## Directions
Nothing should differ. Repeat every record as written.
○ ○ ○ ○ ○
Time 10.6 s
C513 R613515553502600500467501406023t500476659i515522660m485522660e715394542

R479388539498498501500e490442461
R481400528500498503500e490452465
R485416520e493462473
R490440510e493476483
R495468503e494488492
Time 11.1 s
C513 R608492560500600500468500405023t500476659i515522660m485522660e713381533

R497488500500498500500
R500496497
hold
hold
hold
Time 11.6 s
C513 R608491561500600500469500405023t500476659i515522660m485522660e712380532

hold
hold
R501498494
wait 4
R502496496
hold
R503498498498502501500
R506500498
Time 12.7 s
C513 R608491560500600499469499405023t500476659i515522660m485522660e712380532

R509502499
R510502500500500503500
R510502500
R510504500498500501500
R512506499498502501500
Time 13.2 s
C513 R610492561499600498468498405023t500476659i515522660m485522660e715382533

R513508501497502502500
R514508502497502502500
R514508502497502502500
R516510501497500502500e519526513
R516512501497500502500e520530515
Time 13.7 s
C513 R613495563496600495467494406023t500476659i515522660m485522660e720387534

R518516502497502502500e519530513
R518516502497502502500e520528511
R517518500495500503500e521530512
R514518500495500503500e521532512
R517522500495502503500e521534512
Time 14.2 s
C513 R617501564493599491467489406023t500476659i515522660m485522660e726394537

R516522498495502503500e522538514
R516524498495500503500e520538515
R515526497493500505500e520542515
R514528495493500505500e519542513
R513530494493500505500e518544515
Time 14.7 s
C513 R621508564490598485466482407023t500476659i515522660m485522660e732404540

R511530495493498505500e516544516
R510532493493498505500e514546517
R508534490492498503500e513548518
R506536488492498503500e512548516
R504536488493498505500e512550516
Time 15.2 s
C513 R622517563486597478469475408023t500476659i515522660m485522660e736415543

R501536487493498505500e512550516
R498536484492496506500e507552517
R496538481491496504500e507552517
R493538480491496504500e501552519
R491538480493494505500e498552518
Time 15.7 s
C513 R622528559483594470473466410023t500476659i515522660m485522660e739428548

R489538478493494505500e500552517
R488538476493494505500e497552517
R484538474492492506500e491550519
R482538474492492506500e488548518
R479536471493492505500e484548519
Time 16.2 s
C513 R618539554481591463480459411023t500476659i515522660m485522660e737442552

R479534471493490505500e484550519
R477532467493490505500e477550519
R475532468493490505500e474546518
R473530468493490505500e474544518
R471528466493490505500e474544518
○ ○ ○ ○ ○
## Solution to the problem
Time 10.6 s
C513 R613515553502600500467501406023t500476659i515522660m485522660e715394542

R479388539498498501500e490442461
R481400528500498503500e490452465
R485416520e493462473
R490440510e493476483
R495468503e494488492
Time 11.1 s
C513 R608492560500600500468500405023t500476659i515522660m485522660e713381533

R497488500500498500500
R500496497
hold
hold
hold
Time 11.6 s
C513 R608491561500600500469500405023t500476659i515522660m485522660e712380532

hold
hold
R501498494
wait 4
R502496496
hold
R503498498498502501500
R506500498
Time 12.7 s
C513 R608491560500600499469499405023t500476659i515522660m485522660e712380532

R509502499
R510502500500500503500
R510502500
R510504500498500501500
R512506499498502501500
Time 13.2 s
C513 R610492561499600498468498405023t500476659i515522660m485522660e715382533

R513508501497502502500
R514508502497502502500
R514508502497502502500
R516510501497500502500e519526513
R516512501497500502500e520530515
Time 13.7 s
C513 R613495563496600495467494406023t500476659i515522660m485522660e720387534

R518516502497502502500e519530513
R518516502497502502500e520528511
R517518500495500503500e521530512
R514518500495500503500e521532512
R517522500495502503500e521534512
Time 14.2 s
C513 R617501564493599491467489406023t500476659i515522660m485522660e726394537

R516522498495502503500e522538514
R516524498495500503500e520538515
R515526497493500505500e520542515
R514528495493500505500e519542513
R513530494493500505500e518544515
Time 14.7 s
C513 R621508564490598485466482407023t500476659i515522660m485522660e732404540

R511530495493498505500e516544516
R510532493493498505500e514546517
R508534490492498503500e513548518
R506536488492498503500e512548516
R504536488493498505500e512550516
Time 15.2 s
C513 R622517563486597478469475408023t500476659i515522660m485522660e736415543

R501536487493498505500e512550516
R498536484492496506500e507552517
R496538481491496504500e507552517
R493538480491496504500e501552519
R491538480493494505500e498552518
Time 15.7 s
C513 R622528559483594470473466410023t500476659i515522660m485522660e739428548

R489538478493494505500e500552517
R488538476493494505500e497552517
R484538474492492506500e491550519
R482538474492492506500e488548518
R479536471493492505500e484548519
Time 16.2 s
C513 R618539554481591463480459411023t500476659i515522660m485522660e737442552

R479534471493490505500e484550519
R477532467493490505500e477550519
R475532468493490505500e474546518
R473530468493490505500e474544518
R471528466493490505500e474544518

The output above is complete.